Blanche Gardin stops humor and it’s very funny

Jerry Seinfeld, Louis CK, Larry David (and his navel) or Eric Judor with
Plane tree, comedians like to play with their fictional double, namely the worst of themselves but the best for the public. After having imposed herself on the stage of her shows but also of ceremonies (César, Molières), in memorable secondary roles in the cinema (20 years apart, Problemos), Blanche Gardin returns to television in a series, in the form of autofiction and documentary, broadcast from Monday evening on Canal + and available in full on MyCanal.
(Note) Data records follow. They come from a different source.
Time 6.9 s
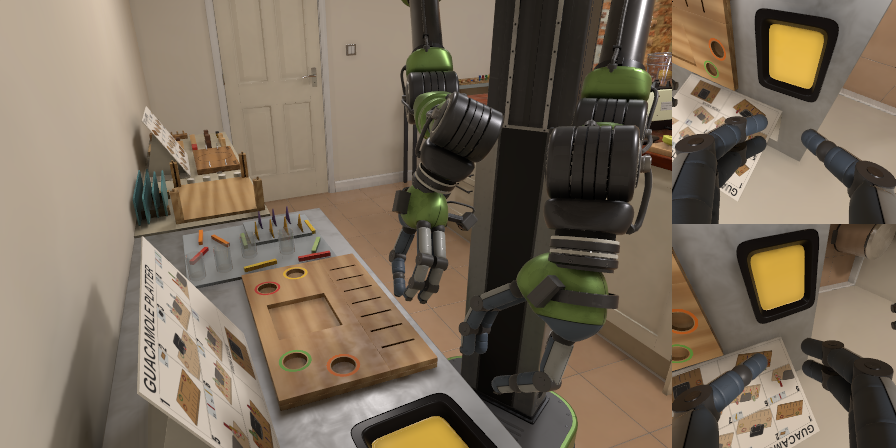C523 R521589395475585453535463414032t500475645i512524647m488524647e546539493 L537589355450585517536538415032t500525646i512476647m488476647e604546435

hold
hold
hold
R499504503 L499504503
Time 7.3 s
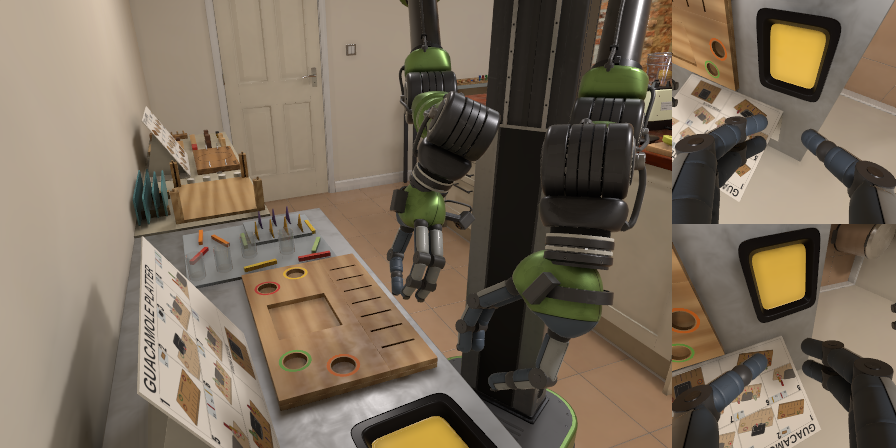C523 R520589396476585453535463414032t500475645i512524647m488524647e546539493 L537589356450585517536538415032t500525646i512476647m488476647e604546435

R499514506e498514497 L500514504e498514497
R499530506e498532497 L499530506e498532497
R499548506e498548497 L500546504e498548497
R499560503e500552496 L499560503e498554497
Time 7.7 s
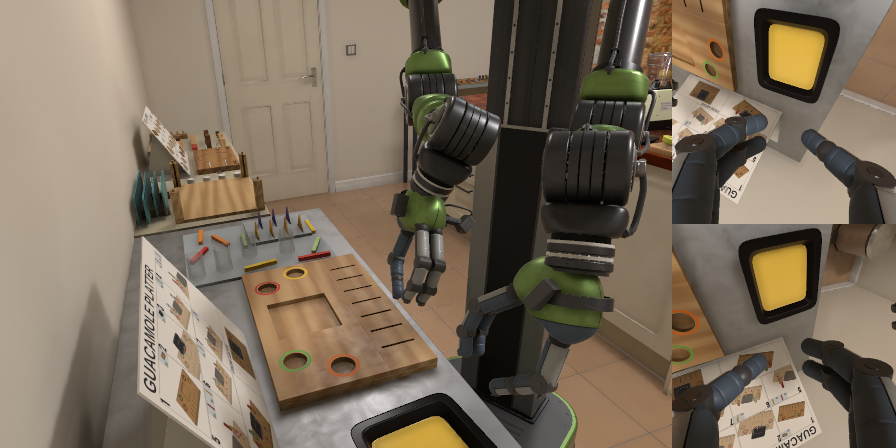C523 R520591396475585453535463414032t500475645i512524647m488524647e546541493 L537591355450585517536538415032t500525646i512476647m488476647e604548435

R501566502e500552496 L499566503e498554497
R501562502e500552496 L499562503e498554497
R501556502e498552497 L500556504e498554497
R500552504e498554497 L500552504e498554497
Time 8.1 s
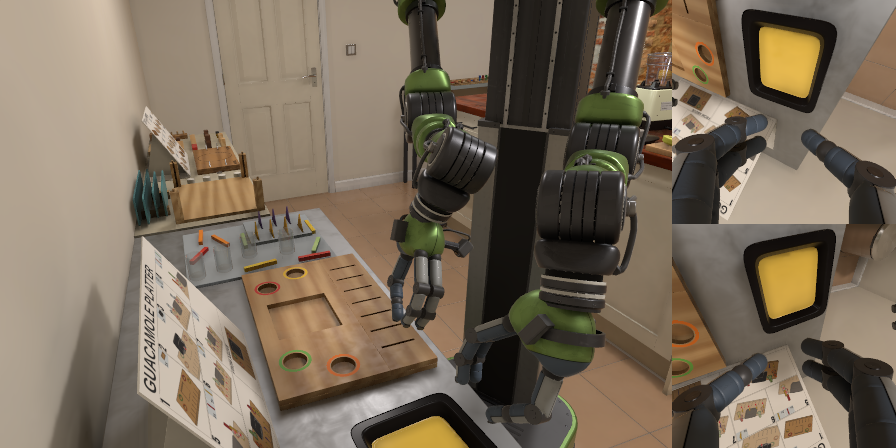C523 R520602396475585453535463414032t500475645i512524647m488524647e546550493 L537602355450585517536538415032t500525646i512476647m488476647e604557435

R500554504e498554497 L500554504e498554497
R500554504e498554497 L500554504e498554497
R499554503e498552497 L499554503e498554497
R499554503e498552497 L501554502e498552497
She had already illustrated herself in Inside Jamel Comedy Club, Working Girls or, for the most fans, White line on Comedy, but, there, that’s what she calls and title The best version of myself. You only need to know a little of his humor to grasp the irony, and to know that it will be above all the best of the worst. Because Blanche Gardin stops humor.

Contemporary narcissism

Indeed, the comedian suffers from terrible digestive disorders, and her meeting with a naturopath makes her realize that the self-mockery she shows every night on stage is rotting her from the inside. It must stop and take a new path, between positive thinking, the quest for well-being… and bad faith.

The first episodes (out of nine), sluggish, clumsy, also uneasy (we only talk about poo), are used to sort out the viewers, but the survivors will be rewarded with a (self) portrait between their character on stage And the one of Problemos, and by a journey through the various questions, obsessions, injunctions of society, what Blanche Gardin calls, in the press kit, “contemporary narcissism”.

“I ask questions but I do not answer them”

“God is dead and we ourselves become our own prophets to be worshiped, our disciples to be guided to the right path, our victims to be pitied,” she also wrote. Thinking against the times does not necessarily mean devaluing it. “Anti-feminicide poster glitters, a circle of women, connection to nature, DNA test on its” origins “, staging on social networks … The series takes hold of a number of current subjects but without wishing to lecture, or to criticize such feminism or progressivism. On the contrary, she shows “a” Blanche Gardin as trapped, next to the plate. “For me, making people laugh is asking serious questions,” she wrote.
I ask questions but I do not answer them. “

The best version of myself makes you laugh, of course, as it can also make you uncomfortable, go around in circles, get lost in a bit, far from the surrealistic outings of a Plane tree or the comic mechanics of a Larry and his navel. Maybe because, as revealed Telerama, the series was largely self-funded and improvised. But that’s also what makes it unique.